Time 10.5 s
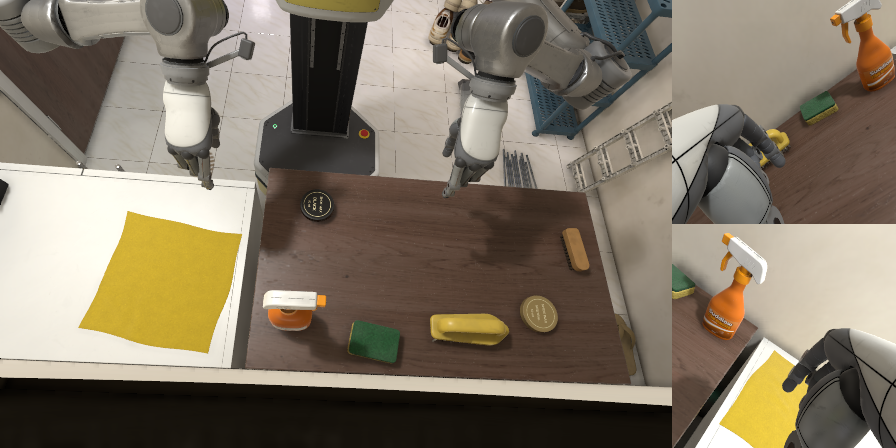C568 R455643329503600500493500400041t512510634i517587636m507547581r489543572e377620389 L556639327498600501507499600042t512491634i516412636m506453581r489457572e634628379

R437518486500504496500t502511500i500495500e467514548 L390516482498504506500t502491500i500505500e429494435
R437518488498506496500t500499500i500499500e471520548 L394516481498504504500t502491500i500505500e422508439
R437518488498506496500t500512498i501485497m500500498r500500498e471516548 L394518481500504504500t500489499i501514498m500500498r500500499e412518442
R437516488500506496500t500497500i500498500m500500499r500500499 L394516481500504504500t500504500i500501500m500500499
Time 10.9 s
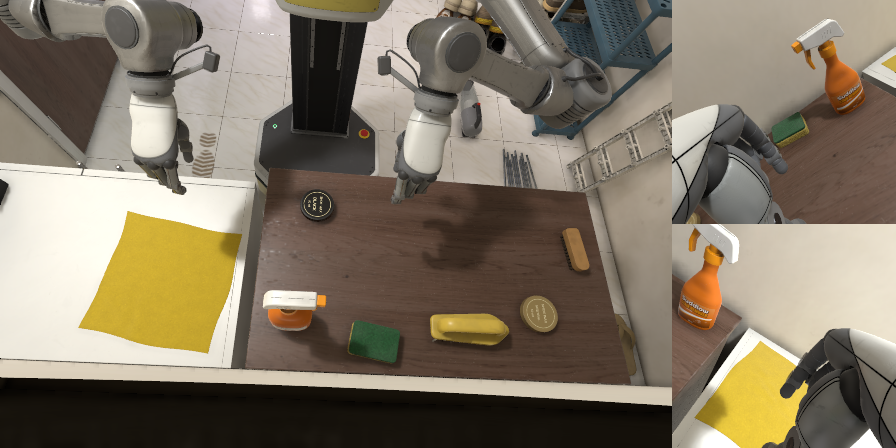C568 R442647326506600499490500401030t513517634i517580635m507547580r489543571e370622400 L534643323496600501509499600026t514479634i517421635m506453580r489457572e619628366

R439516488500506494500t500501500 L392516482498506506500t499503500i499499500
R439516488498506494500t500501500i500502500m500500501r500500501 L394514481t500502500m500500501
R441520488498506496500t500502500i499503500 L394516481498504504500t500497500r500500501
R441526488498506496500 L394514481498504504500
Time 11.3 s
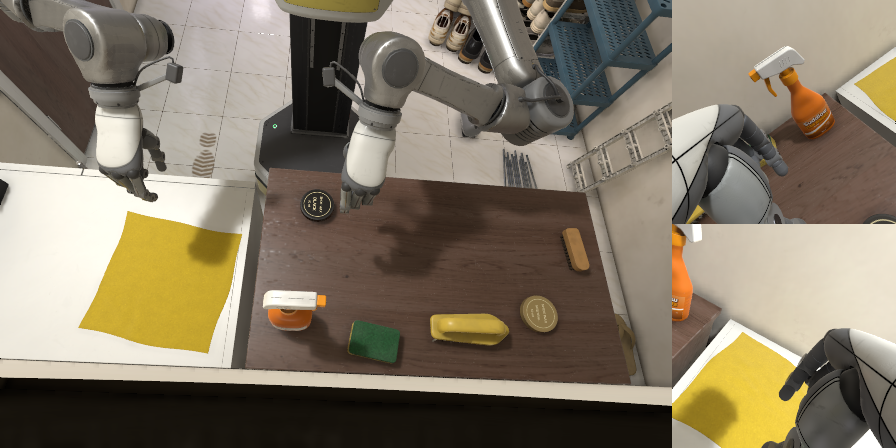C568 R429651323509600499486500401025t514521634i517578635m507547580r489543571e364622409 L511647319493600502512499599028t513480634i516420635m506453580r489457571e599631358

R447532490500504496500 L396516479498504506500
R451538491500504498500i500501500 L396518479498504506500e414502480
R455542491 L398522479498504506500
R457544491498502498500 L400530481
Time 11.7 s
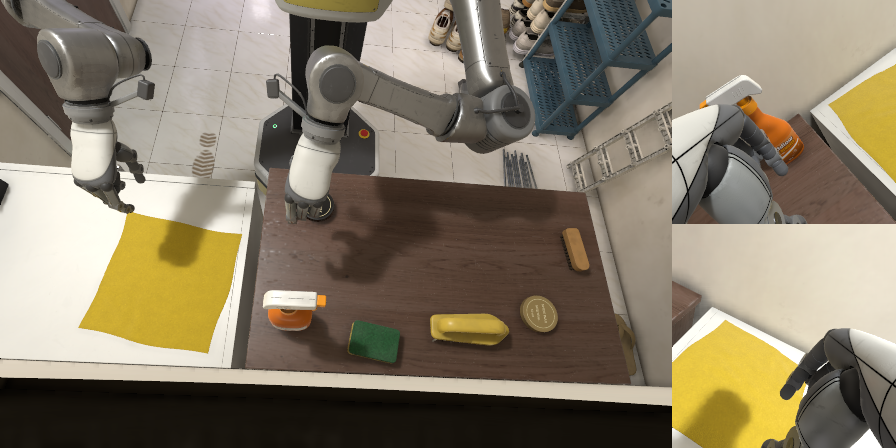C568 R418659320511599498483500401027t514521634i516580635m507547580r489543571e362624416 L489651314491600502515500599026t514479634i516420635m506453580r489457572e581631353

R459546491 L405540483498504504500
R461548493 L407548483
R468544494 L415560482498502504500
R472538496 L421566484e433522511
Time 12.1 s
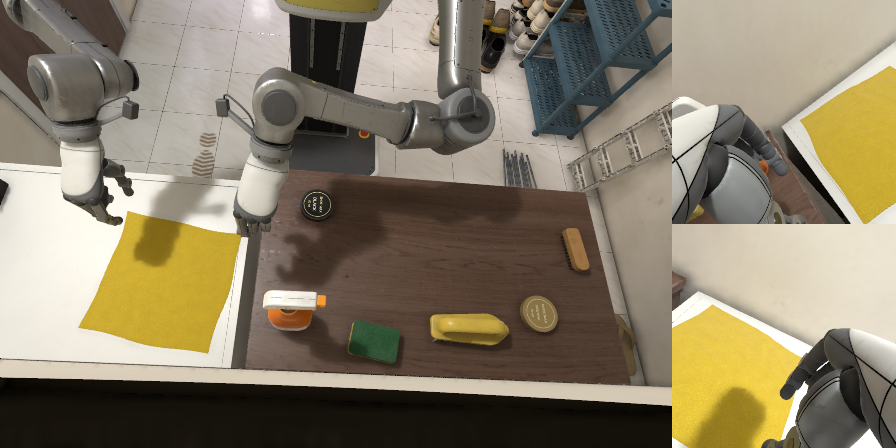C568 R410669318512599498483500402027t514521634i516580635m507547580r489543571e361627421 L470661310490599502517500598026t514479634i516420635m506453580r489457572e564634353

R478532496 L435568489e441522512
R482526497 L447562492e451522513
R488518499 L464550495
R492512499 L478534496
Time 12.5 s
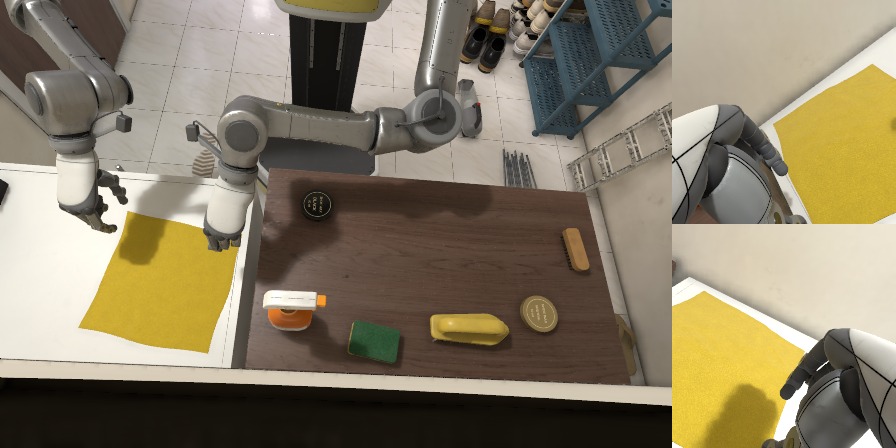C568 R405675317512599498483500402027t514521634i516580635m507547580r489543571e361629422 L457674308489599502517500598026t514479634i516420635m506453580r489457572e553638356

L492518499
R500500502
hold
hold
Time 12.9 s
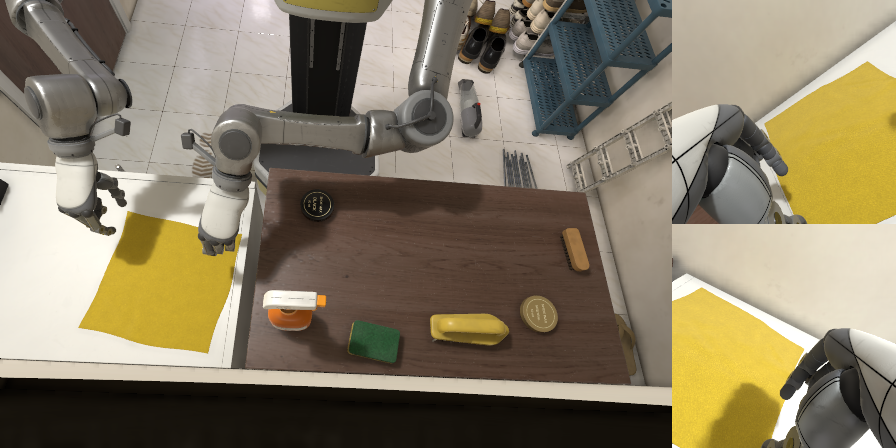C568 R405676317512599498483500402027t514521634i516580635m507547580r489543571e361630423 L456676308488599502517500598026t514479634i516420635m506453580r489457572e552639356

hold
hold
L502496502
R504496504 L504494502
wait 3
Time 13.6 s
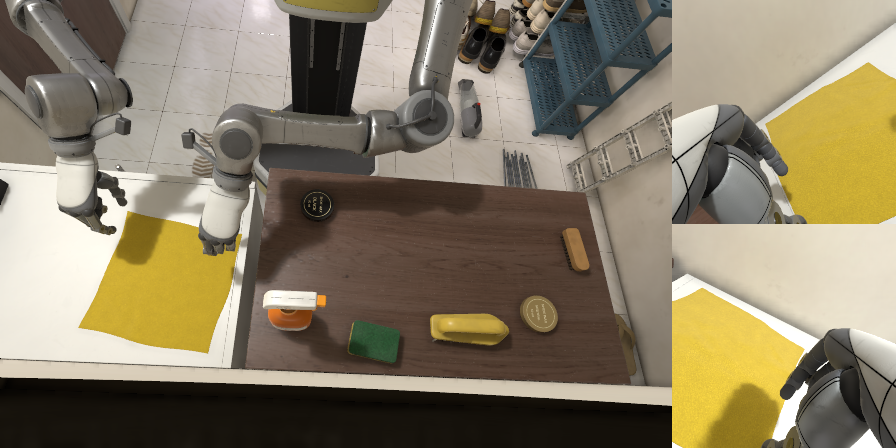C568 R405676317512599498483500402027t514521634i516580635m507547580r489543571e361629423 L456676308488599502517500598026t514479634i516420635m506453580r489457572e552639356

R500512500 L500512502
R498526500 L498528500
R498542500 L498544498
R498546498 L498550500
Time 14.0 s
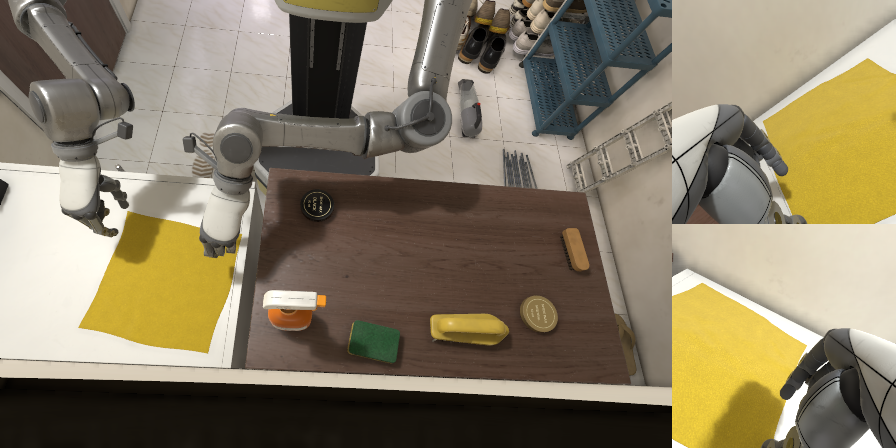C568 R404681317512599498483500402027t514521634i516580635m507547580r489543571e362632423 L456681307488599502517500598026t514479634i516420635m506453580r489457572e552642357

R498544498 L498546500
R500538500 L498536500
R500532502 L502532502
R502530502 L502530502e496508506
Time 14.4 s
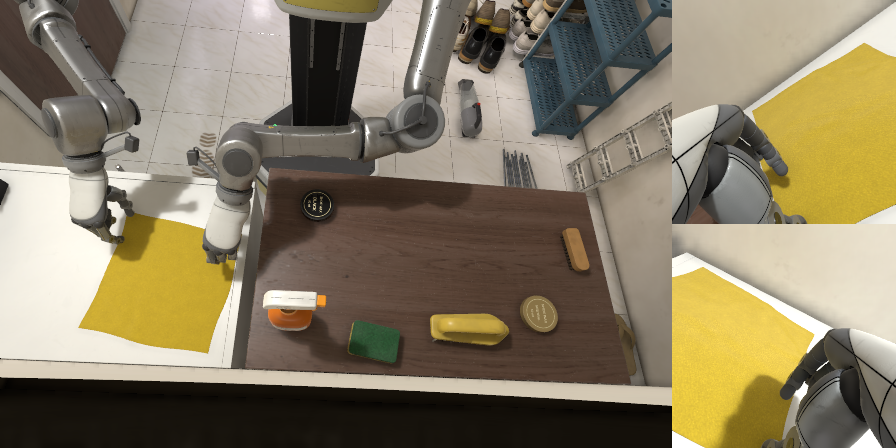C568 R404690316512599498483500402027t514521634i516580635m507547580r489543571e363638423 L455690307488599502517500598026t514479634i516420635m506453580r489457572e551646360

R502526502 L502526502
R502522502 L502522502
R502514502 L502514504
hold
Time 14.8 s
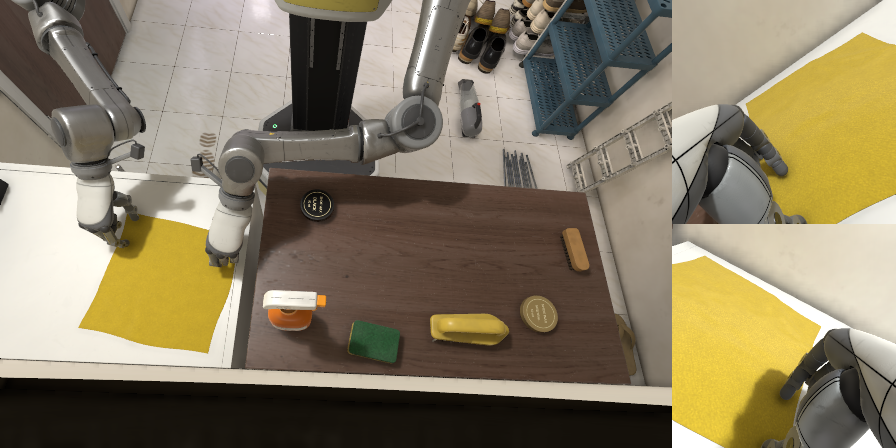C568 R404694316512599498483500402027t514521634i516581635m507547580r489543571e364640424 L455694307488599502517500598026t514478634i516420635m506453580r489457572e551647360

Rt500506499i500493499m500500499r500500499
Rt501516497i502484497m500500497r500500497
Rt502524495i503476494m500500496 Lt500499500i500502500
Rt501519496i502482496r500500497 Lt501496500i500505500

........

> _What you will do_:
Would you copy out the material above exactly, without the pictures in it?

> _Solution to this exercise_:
Time 10.5 s
C568 R455643329503600500493500400041t512510634i517587636m507547581r489543572e377620389 L556639327498600501507499600042t512491634i516412636m506453581r489457572e634628379

R437518486500504496500t502511500i500495500e467514548 L390516482498504506500t502491500i500505500e429494435
R437518488498506496500t500499500i500499500e471520548 L394516481498504504500t502491500i500505500e422508439
R437518488498506496500t500512498i501485497m500500498r500500498e471516548 L394518481500504504500t500489499i501514498m500500498r500500499e412518442
R437516488500506496500t500497500i500498500m500500499r500500499 L394516481500504504500t500504500i500501500m500500499
Time 10.9 s
C568 R442647326506600499490500401030t513517634i517580635m507547580r489543571e370622400 L534643323496600501509499600026t514479634i517421635m506453580r489457572e619628366

R439516488500506494500t500501500 L392516482498506506500t499503500i499499500
R439516488498506494500t500501500i500502500m500500501r500500501 L394514481t500502500m500500501
R441520488498506496500t500502500i499503500 L394516481498504504500t500497500r500500501
R441526488498506496500 L394514481498504504500
Time 11.3 s
C568 R429651323509600499486500401025t514521634i517578635m507547580r489543571e364622409 L511647319493600502512499599028t513480634i516420635m506453580r489457571e599631358

R447532490500504496500 L396516479498504506500
R451538491500504498500i500501500 L396518479498504506500e414502480
R455542491 L398522479498504506500
R457544491498502498500 L400530481
Time 11.7 s
C568 R418659320511599498483500401027t514521634i516580635m507547580r489543571e362624416 L489651314491600502515500599026t514479634i516420635m506453580r489457572e581631353

R459546491 L405540483498504504500
R461548493 L407548483
R468544494 L415560482498502504500
R472538496 L421566484e433522511
Time 12.1 s
C568 R410669318512599498483500402027t514521634i516580635m507547580r489543571e361627421 L470661310490599502517500598026t514479634i516420635m506453580r489457572e564634353

R478532496 L435568489e441522512
R482526497 L447562492e451522513
R488518499 L464550495
R492512499 L478534496
Time 12.5 s
C568 R405675317512599498483500402027t514521634i516580635m507547580r489543571e361629422 L457674308489599502517500598026t514479634i516420635m506453580r489457572e553638356

L492518499
R500500502
hold
hold
Time 12.9 s
C568 R405676317512599498483500402027t514521634i516580635m507547580r489543571e361630423 L456676308488599502517500598026t514479634i516420635m506453580r489457572e552639356

hold
hold
L502496502
R504496504 L504494502
wait 3
Time 13.6 s
C568 R405676317512599498483500402027t514521634i516580635m507547580r489543571e361629423 L456676308488599502517500598026t514479634i516420635m506453580r489457572e552639356

R500512500 L500512502
R498526500 L498528500
R498542500 L498544498
R498546498 L498550500
Time 14.0 s
C568 R404681317512599498483500402027t514521634i516580635m507547580r489543571e362632423 L456681307488599502517500598026t514479634i516420635m506453580r489457572e552642357

R498544498 L498546500
R500538500 L498536500
R500532502 L502532502
R502530502 L502530502e496508506
Time 14.4 s
C568 R404690316512599498483500402027t514521634i516580635m507547580r489543571e363638423 L455690307488599502517500598026t514479634i516420635m506453580r489457572e551646360

R502526502 L502526502
R502522502 L502522502
R502514502 L502514504
hold
Time 14.8 s
C568 R404694316512599498483500402027t514521634i516581635m507547580r489543571e364640424 L455694307488599502517500598026t514478634i516420635m506453580r489457572e551647360

Rt500506499i500493499m500500499r500500499
Rt501516497i502484497m500500497r500500497
Rt502524495i503476494m500500496 Lt500499500i500502500
Rt501519496i502482496r500500497 Lt501496500i500505500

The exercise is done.